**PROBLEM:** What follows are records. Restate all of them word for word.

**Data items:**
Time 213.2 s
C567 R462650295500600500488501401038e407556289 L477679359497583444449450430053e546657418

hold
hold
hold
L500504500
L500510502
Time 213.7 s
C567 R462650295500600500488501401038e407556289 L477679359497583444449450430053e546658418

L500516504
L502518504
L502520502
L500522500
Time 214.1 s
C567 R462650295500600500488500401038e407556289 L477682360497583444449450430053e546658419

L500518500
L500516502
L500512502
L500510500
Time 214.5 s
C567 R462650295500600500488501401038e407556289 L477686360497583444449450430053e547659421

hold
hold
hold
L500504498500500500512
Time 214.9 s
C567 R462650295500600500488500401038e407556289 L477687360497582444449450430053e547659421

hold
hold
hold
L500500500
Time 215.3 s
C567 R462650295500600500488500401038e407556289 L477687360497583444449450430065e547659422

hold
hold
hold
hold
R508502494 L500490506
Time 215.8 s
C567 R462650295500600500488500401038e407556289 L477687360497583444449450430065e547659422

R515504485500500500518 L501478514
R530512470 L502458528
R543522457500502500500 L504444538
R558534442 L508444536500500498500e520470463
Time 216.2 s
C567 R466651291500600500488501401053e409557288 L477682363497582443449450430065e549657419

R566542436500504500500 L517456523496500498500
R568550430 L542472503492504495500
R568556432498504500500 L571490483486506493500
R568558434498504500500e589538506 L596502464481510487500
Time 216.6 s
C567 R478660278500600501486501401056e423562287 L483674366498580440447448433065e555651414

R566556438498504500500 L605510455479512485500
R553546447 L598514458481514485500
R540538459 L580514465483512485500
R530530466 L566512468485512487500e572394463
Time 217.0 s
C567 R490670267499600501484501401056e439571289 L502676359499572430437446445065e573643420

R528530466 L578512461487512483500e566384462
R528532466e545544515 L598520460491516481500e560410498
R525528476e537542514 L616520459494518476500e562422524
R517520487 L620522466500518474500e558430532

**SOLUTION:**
Time 213.2 s
C567 R462650295500600500488501401038e407556289 L477679359497583444449450430053e546657418

hold
hold
hold
L500504500
L500510502
Time 213.7 s
C567 R462650295500600500488501401038e407556289 L477679359497583444449450430053e546658418

L500516504
L502518504
L502520502
L500522500
Time 214.1 s
C567 R462650295500600500488500401038e407556289 L477682360497583444449450430053e546658419

L500518500
L500516502
L500512502
L500510500
Time 214.5 s
C567 R462650295500600500488501401038e407556289 L477686360497583444449450430053e547659421

hold
hold
hold
L500504498500500500512
Time 214.9 s
C567 R462650295500600500488500401038e407556289 L477687360497582444449450430053e547659421

hold
hold
hold
L500500500
Time 215.3 s
C567 R462650295500600500488500401038e407556289 L477687360497583444449450430065e547659422

hold
hold
hold
hold
R508502494 L500490506
Time 215.8 s
C567 R462650295500600500488500401038e407556289 L477687360497583444449450430065e547659422

R515504485500500500518 L501478514
R530512470 L502458528
R543522457500502500500 L504444538
R558534442 L508444536500500498500e520470463
Time 216.2 s
C567 R466651291500600500488501401053e409557288 L477682363497582443449450430065e549657419

R566542436500504500500 L517456523496500498500
R568550430 L542472503492504495500
R568556432498504500500 L571490483486506493500
R568558434498504500500e589538506 L596502464481510487500
Time 216.6 s
C567 R478660278500600501486501401056e423562287 L483674366498580440447448433065e555651414

R566556438498504500500 L605510455479512485500
R553546447 L598514458481514485500
R540538459 L580514465483512485500
R530530466 L566512468485512487500e572394463
Time 217.0 s
C567 R490670267499600501484501401056e439571289 L502676359499572430437446445065e573643420

R528530466 L578512461487512483500e566384462
R528532466e545544515 L598520460491516481500e560410498
R525528476e537542514 L616520459494518476500e562422524
R517520487 L620522466500518474500e558430532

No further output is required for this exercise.